Large Language Models (LLM)

Key Selection Criteria

When choosing a large language model, consider the following key factors:

1. Environment: Whether the usage environment has internet access determines the choice between cloud-based or local models.

2. Quality: The model's ability to generate responses and follow instructions.

3. Speed: Text generation speed and latency requirements to ensure model response time.

4. Pricing: Consider the model's usage costs based on requirements. (No need to consider model pricing on MaiAgent)

5. Others: Whether it supports multimodal capabilities, function calling support.

Large Language Models Supported on MaiAgent

Cloud Models (Closed Source)

Local Models (Open Source)

Below is a comparison table of mainstream open source models. For hardware requirements of open source models, please refer to the GPU chapter.

Do Models Always Need Fine-tuning?

With the rapid development of artificial intelligence technology, language models have acquired powerful language understanding and generation capabilities, and are widely used in many fields. For example, pre-trained language models can easily handle daily conversations, article generation, and simple Q&A tasks.

However, when models face more challenging professional domain tasks, such as medical, legal, or technical support, relying solely on pre-trained models may not provide optimal performance. Some developers choose to perform Fine-tuning, which involves additional training for specific domains to improve the model's professional knowledge.

However, Fine-tuning is not the only solution. There are two other effective methods to achieve this goal: Prompt Engineering and RAG (Retrieval-Augmented Generation).

1. Prompt Engineering: Optimizing Model Performance Through Precise Prompts

Prompt Engineering involves designing precise prompt statements to guide the model in generating desired results. The core of this method is to design detailed expressions based on task requirements, helping the model narrow down the answer scope, understand context, and required output format.

Suppose we have a language model aimed at recommending suitable products based on user needs. In this case, if expressed as "I want to buy a high-performance phone," the model might generate imprecise answers because "high-performance" can have many different interpretations, possibly referring to processing speed, camera performance, battery life, etc.

To improve recommendation accuracy, we can perform Prompt Engineering by designing more specific questions or providing additional context to help the model better understand user needs. For example, changing to the following prompt:

"I need a phone with long battery life and a high-efficiency processor, priced between $500 to $800, please recommend several phones that meet these criteria."

2. RAG: Enhancing Generation Capabilities by Combining External Knowledge

RAG improves model performance by combining external knowledge retrieval with the generation process.

In traditional generation tasks, models rely only on knowledge learned during pre-training. RAG, however, uses a retrieval system to obtain external data in real-time and combines this data with the generation model to provide more accurate answers to questions or generate text.

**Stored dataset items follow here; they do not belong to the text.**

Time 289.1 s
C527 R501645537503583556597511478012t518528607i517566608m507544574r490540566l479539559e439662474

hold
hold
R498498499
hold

For example, in the medical field, when a model is asked about a rare disease, RAG can first retrieve relevant information from professional medical databases, then generate more accurate answers based on this information. The advantage of this method is that even if the model hasn't encountered certain information during training, it can still provide high-quality responses by retrieving existing knowledge. This is particularly suitable for scenarios requiring real-time knowledge updates and can greatly expand the model's knowledge range.

In conclusion, Fine-tuning, Prompt Engineering, and RAG each have their advantages and applicable scenarios. The most suitable strategy can be chosen based on application scenarios and requirements, rather than relying solely on Fine-tuning.

Prompt Engineering provides a low-cost and flexible solution by designing precise prompts to guide models in producing high-quality results.

RAG provides a method combining external knowledge with generation capabilities, offering more precise answers when dynamic knowledge acquisition is needed.

Fine-tuning can significantly improve model performance in specific domains but requires large amounts of professional data and consumes additional resources. It should be considered as a last resort when both Prompt Engineering and RAG approaches fail.